The COMTRAC-HIV project is being developed at the Goethe University and the University Hospital Frankfurt in an interdisciplinary manner in the areas of infectiology, general medicine, health services research, economics, medical informatics and digitization. According to the project application, the aim is to merge digitization potential, medical expertise and applied science. Validating the research results as part of the funding in order to subsequently implement a company spin-off opens up a new strategic field of action for the university hospital and new career prospects for the researchers.
The funding of spin-offs from science via Distr@l makes it possible to validate current research results scientifically and transfer them to application over a period of two years. The hope of strengthening the technology location and creating highly qualified jobs in the region is linked to the deep-tech start-ups that will arise after the project period. Eight spin-offs at Hessian universities are currently being funded via Distr@l with a funding volume of around 5 million euros. The founding team with up to five people and 1 million euros is eligible for funding.

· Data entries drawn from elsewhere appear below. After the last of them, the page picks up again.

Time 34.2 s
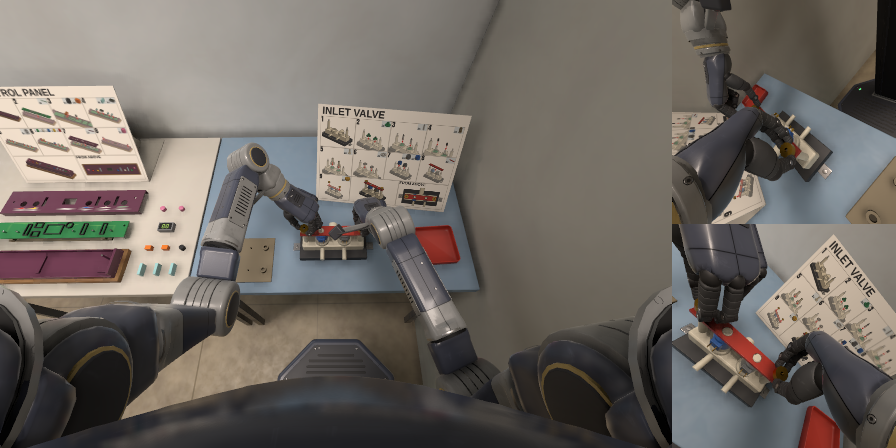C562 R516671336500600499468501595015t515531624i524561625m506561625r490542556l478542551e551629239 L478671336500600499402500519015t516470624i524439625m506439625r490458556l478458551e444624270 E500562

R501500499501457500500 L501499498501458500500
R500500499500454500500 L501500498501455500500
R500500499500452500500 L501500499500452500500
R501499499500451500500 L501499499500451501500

Digital health applications are approved by the Federal Institute for Drugs and Medical Devices (BfArM) under strict conditions of validity and security standards, data protection, interoperability and applicability. This is to ensure that the DiGA generates a verifiable benefit for the patients. Five projects from the health economy and research are already being funded via Distr@l, which are developing a health app and are aiming for approval as DiGA at the BfArM. The funding makes an important contribution to the field of action “Innovative further development of digital health” in the Digital Hessen strategy.
The “COMTRAC HIV” project is funded via the Distr@l funding line 4A. The funding program Distr@l – strengthen digitization, live transfer started at the end of 2019 and is running very successfully. So far, 81 projects with a funding volume of around 25 million euros have already been approved. A sign of the high level of innovation in Hessen in the field of digitization and digital transformation.